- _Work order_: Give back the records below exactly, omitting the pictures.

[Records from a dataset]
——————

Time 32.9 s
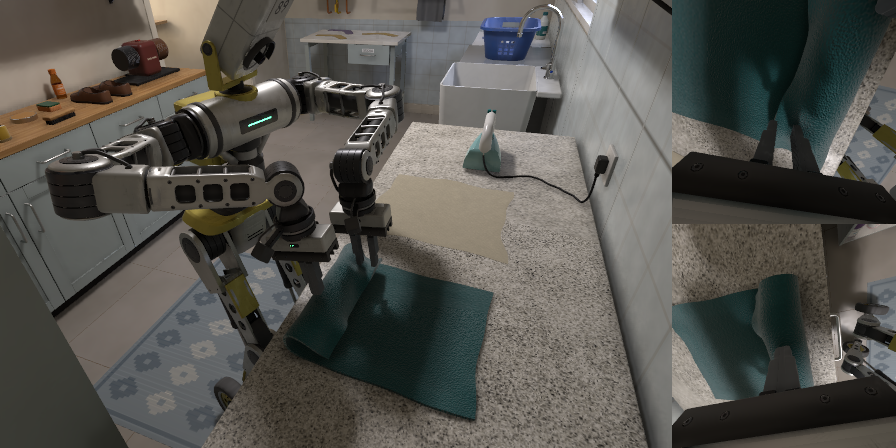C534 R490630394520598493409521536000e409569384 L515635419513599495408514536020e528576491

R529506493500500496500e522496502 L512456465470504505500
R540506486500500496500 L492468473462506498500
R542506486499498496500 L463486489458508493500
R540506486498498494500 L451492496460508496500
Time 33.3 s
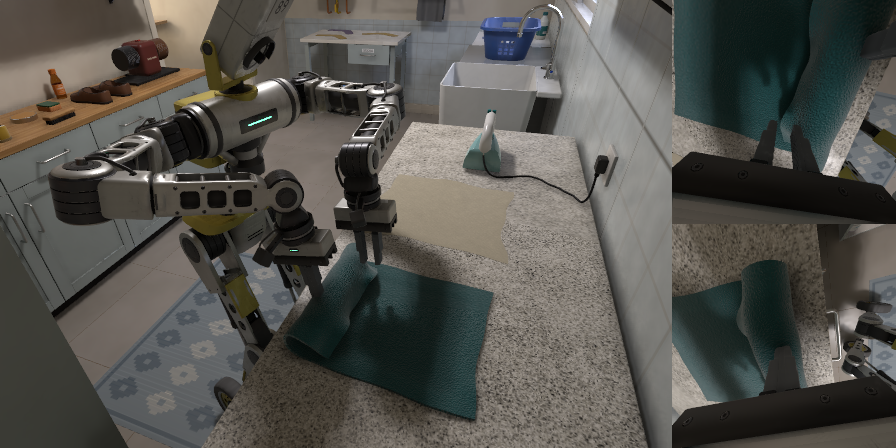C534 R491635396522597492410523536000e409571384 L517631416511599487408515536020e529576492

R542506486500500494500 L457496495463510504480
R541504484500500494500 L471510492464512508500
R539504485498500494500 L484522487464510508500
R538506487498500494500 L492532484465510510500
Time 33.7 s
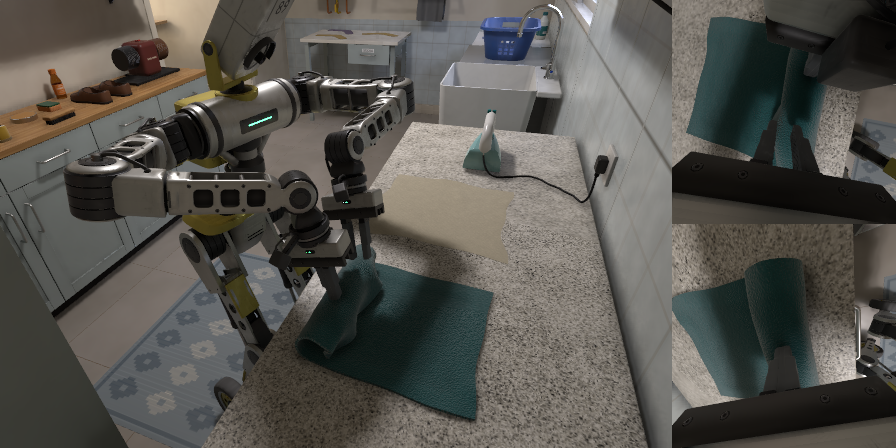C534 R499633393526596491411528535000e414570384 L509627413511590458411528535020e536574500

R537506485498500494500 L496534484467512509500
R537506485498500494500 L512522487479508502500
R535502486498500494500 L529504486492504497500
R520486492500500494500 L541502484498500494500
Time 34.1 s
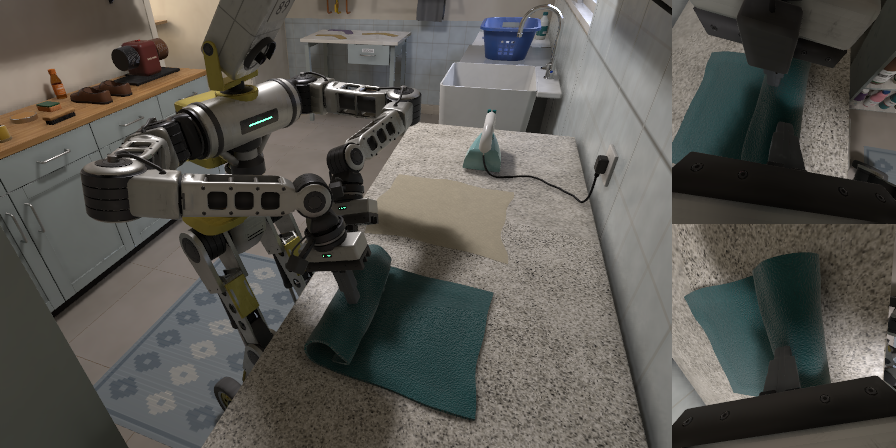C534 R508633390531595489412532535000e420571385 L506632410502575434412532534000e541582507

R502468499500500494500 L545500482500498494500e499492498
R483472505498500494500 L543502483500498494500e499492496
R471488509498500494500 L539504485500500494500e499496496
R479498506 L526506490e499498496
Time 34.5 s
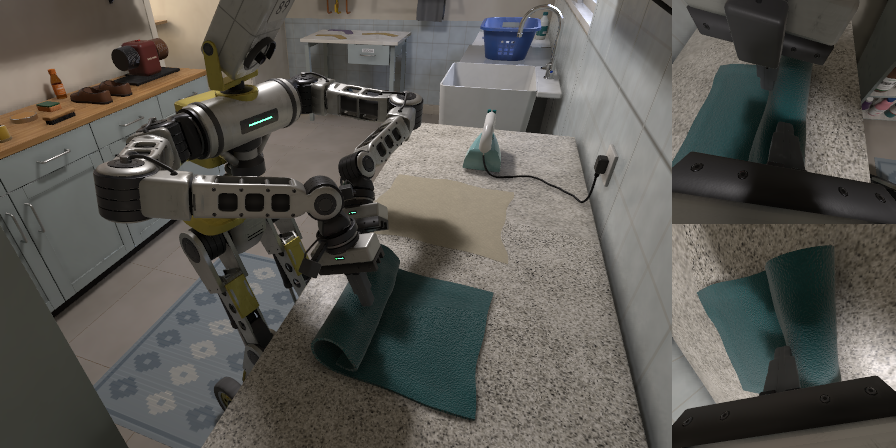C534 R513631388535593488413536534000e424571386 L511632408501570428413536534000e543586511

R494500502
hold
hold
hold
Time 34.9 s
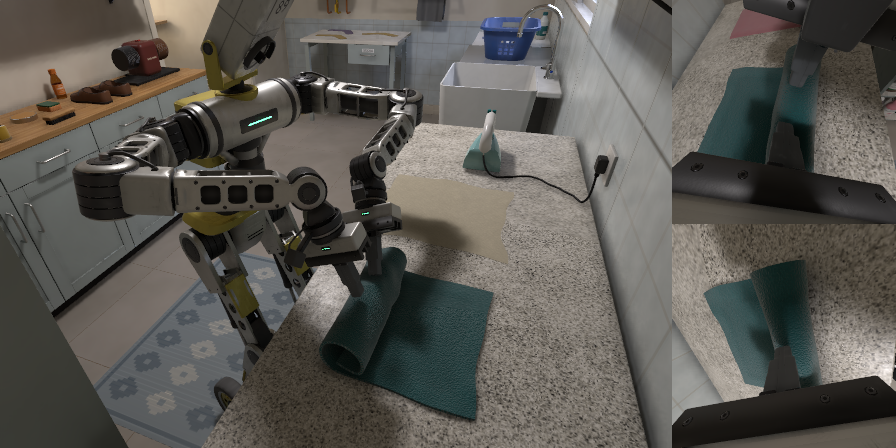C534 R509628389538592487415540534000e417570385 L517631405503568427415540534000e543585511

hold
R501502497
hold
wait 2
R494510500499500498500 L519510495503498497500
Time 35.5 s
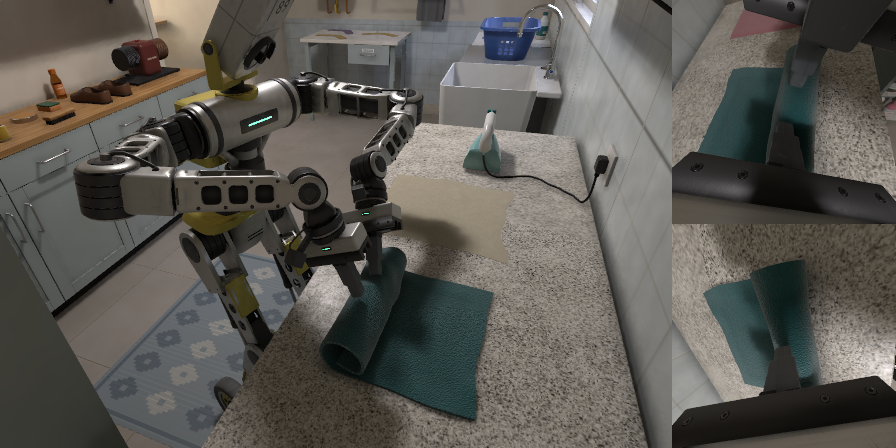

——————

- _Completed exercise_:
Time 32.9 s
C534 R490630394520598493409521536000e409569384 L515635419513599495408514536020e528576491

R529506493500500496500e522496502 L512456465470504505500
R540506486500500496500 L492468473462506498500
R542506486499498496500 L463486489458508493500
R540506486498498494500 L451492496460508496500
Time 33.3 s
C534 R491635396522597492410523536000e409571384 L517631416511599487408515536020e529576492

R542506486500500494500 L457496495463510504480
R541504484500500494500 L471510492464512508500
R539504485498500494500 L484522487464510508500
R538506487498500494500 L492532484465510510500
Time 33.7 s
C534 R499633393526596491411528535000e414570384 L509627413511590458411528535020e536574500

R537506485498500494500 L496534484467512509500
R537506485498500494500 L512522487479508502500
R535502486498500494500 L529504486492504497500
R520486492500500494500 L541502484498500494500
Time 34.1 s
C534 R508633390531595489412532535000e420571385 L506632410502575434412532534000e541582507

R502468499500500494500 L545500482500498494500e499492498
R483472505498500494500 L543502483500498494500e499492496
R471488509498500494500 L539504485500500494500e499496496
R479498506 L526506490e499498496
Time 34.5 s
C534 R513631388535593488413536534000e424571386 L511632408501570428413536534000e543586511

R494500502
hold
hold
hold
Time 34.9 s
C534 R509628389538592487415540534000e417570385 L517631405503568427415540534000e543585511

hold
R501502497
hold
wait 2
R494510500499500498500 L519510495503498497500
Time 35.5 s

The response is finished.